Inflation and Rising Interest Rates: Considerations for ESOP Companies

Stock Market Capital Gains Increasing

Supply chain disruptions, labor shortages and increased transportation costs are all contributing to record-high inflation. Coupled with the recent increases in the Federal Reserve’s target interest rates and continued inflationary headwinds, ESOP companies face several implications that its stakeholders—including employees, management, advisers and lenders—should consider.

Valuation impacts


A rising interest rate and inflationary environment will likely have a downward impact on valuations. For starters, the increased cost of debt results in higher discount rates (thanks to higher risk premiums and required rates of return) used in valuation techniques, which drives down valuations. Also, as interest rates increase, investors tend to shift their focus to the bond market, where they can find meaningful returns with less risk. This leaves less capital flowing to equity markets, leading to subsequent declines in stock valuations. The increased cost of interest expense erodes cash flow, which can also negatively impact stock valuations.


When inflation rises, many companies at least temporarily experience margin compression as they work to pass the increased costs to their customers. Generally speaking, the quicker a company can pass price increases to their customers, the better the company’s cash flow will be, minimizing the impact on its valuation.


Finally, higher inflation changes consumer behavior, which means companies could suffer a drop in revenue as customers cut back on purchases and prioritize necessities such as food and gas.

Repurchase obligation impacts


A decline in a company’s stock price has positive and negative impacts for different stakeholders. All else being equal, a lower share price would likely decrease repurchase obligation payouts since the value of the shares repurchased would be lower. This reduced cash outflow can be beneficial to a company’s cash and leverage position, partially offsetting the drop in the stock price.


Another potential effect of falling stock prices is an increase in diversification for the employee base, as shareholders seek investments with higher potential returns outside of the ESOP. Additionally, as inflation increases the cost of living, employees may have immediate cash needs and opt for an earlier retirement payout.


Companies could benefit from an updated independent repurchase obligation study that evaluates the impact of the current interest rate market dynamics and ensures liquidity is sufficient to cover all near-term obligations.

Cost of synthetic equity


The value of synthetic equity, such as warrants and stock appreciation rights, or SARs, would also be impacted by a change in a company’s valuation. Companies should consider the impact that a decline in the value of any management incentive plan could have on key employees and their incentives to drive performance. Warrants are typically issued at the time of the transaction in order for the seller notes to have an all-in return that is commensurate with where the notes sit in the capital structure. If the warrant value declines, this could result in a return that is less than the risk the noteholders are taking.

M&A market conditions


The M&A market in 2021 was exceptionally strong, with an 86% increase in total transaction value and a 35% increase in transaction volume compared to 2020 . Inflation and the monetary policy response have the potential to dampen M&A activity broadly, including deal activity for ESOP companies.

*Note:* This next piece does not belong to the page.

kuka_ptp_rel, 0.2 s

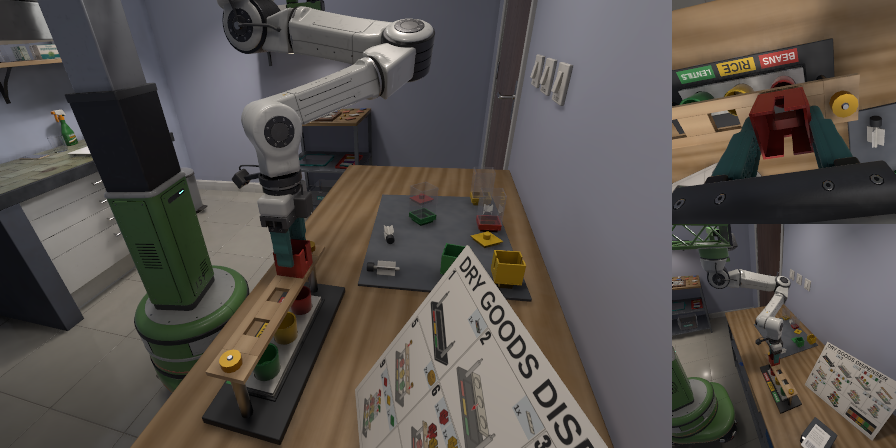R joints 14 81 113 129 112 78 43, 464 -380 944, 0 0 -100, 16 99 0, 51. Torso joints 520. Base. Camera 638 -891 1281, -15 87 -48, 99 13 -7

The tightening monetary policy response to inflationary pressures is likely to result in lower valuations of any M&A target across all sectors. On one hand, this presents a unique opportunity for ESOP companies that are cash rich and generating strong free cash flow to make acquisitions at attractive entry valuations. Additionally, rising interest rates may make it more costly to finance an acquisition with debt, benefitting ESOP companies with strong cash positions or the ability to borrow at more favorable interest rates. However, lower valuations may cause owners who are considering a sale to pause and wait for market conditions to rebound.

Interest rate hedging


Given that the Fed has indicated it will continue to raise interest rates aggressively in the near term, it may be wise for companies to evaluate their market risk exposures, including their fixed and floating debt mix. Hedging removes the uncertainty around a business’ cost to borrow. Interest rate swaps, for example, could be an appropriate consideration. Borrowers should evaluate their expected time frame to de-lever when exploring their hedging options.


Given ESOP’s tax-efficient structure, these companies often prepay their debt, and it may not be prudent to hedge 100% of the senior bank facilities. That’s why in periods of heightened volatility, a layered or tranched hedging strategy may be a reasonable option.

Seller note refinancing


The current environment may be the right time to refinance seller notes or other high-interest debt with traditional (and potentially fixed-rate) debt ahead of looming interest rate increases. Conversely, higher rates on senior financing may bring the cost of debt closer to that of subordinated debt. For ESOPs with lower-priced, friendly seller debt, a refinancing strategy may be more attractive in today’s environment than one with more expensive seller financing.


When evaluating various strategies to offset the headwinds driven by higher inflation and rising interest rates, it’s important for ESOP companies to consider the potential impacts. Communicating with your key partners and trusted associates—employees, industry peers and your financial providers—can help you navigate this evolving economic climate.